Thursday 11 April 2019

linux - Is there any limit on number of file name we can pass in tar


I am creating a tar and untar it at other location using:


$ tar -C sourcedir -cf - . | tar -C targetdir -xpf -

but it fails like this
Error I am getting is :Argument list too long - tar, when I am reducing the number of files I mean doing it in batches of files(like 1000 files at a time) it works.
Another point I noticed:
if file names are shorter than it works fine.

I am not sure what exactly is limiting this? please give suggestions.



Answer



Argument list too long is not an error specific to tar. It is an error (E2BIG) of the execve(2) syscall (given by the kernel, which has to put some limitations on execve to avoid spoiling memory). So your shell (which fork-s then execve-s the /bin/tar program) tells you that error message.
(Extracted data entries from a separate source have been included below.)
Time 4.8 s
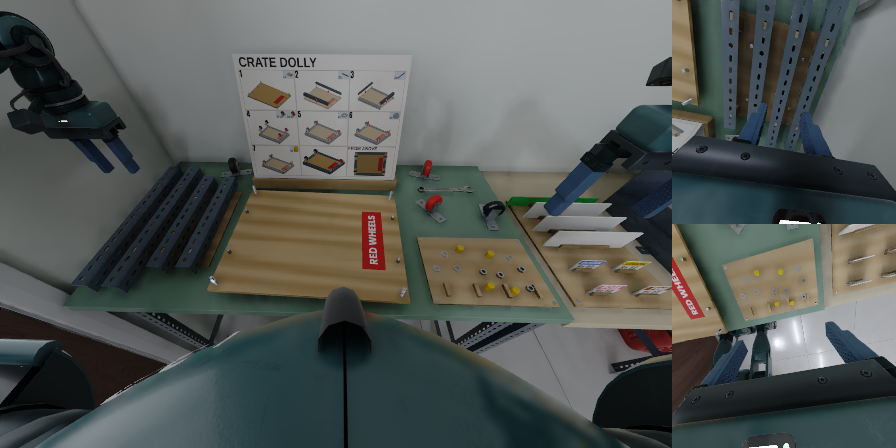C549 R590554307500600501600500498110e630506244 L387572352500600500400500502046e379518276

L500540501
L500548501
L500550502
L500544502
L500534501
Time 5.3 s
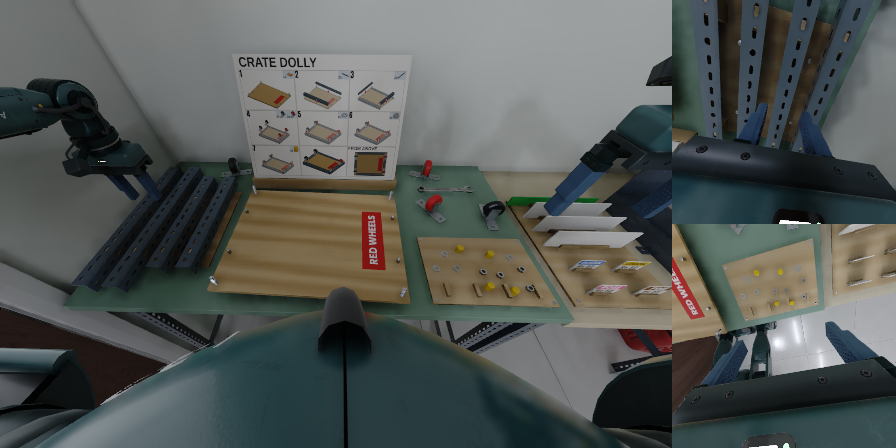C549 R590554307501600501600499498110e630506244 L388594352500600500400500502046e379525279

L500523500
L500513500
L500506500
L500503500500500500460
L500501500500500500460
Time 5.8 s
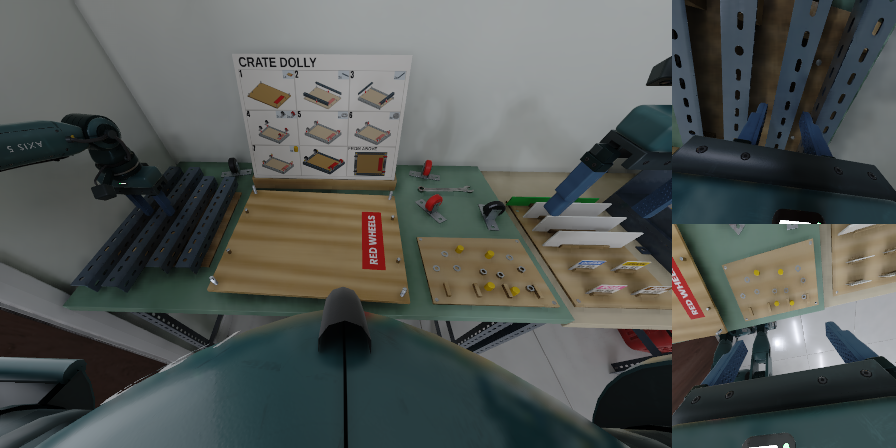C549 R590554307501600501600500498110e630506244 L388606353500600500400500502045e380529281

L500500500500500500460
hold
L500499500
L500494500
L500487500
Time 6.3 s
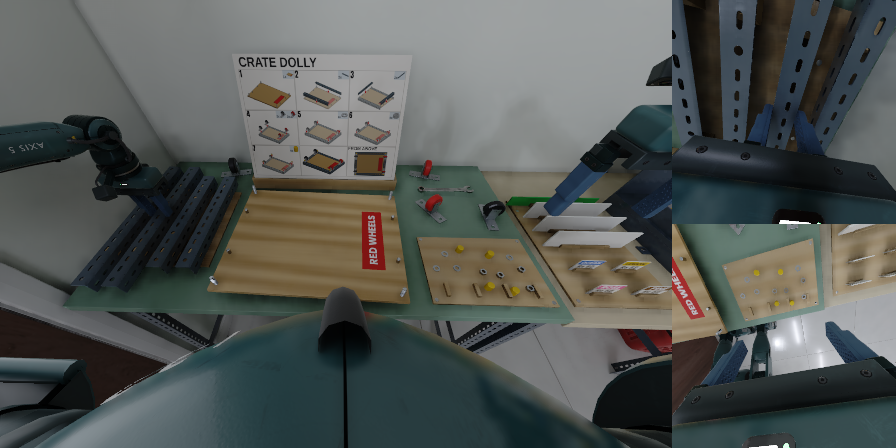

It could be difficult to increase that limit (perhaps some sysconf, I forgot the details). Or recompile your kernel and increase the ARG_MAX in its include/uapi/linux/limits.h.


GNU tar(1) accepts many interesting options (so please read the man page), in particular:



-T, --files-from=FILE


         Get names to extract or create from FILE.

So collect the file paths to be archived in some (e.g. temporary) file, then pass it with -T and you won't get any limitations.


However, the tar command has many interesting features, and you can use them to have a reasonably sized command.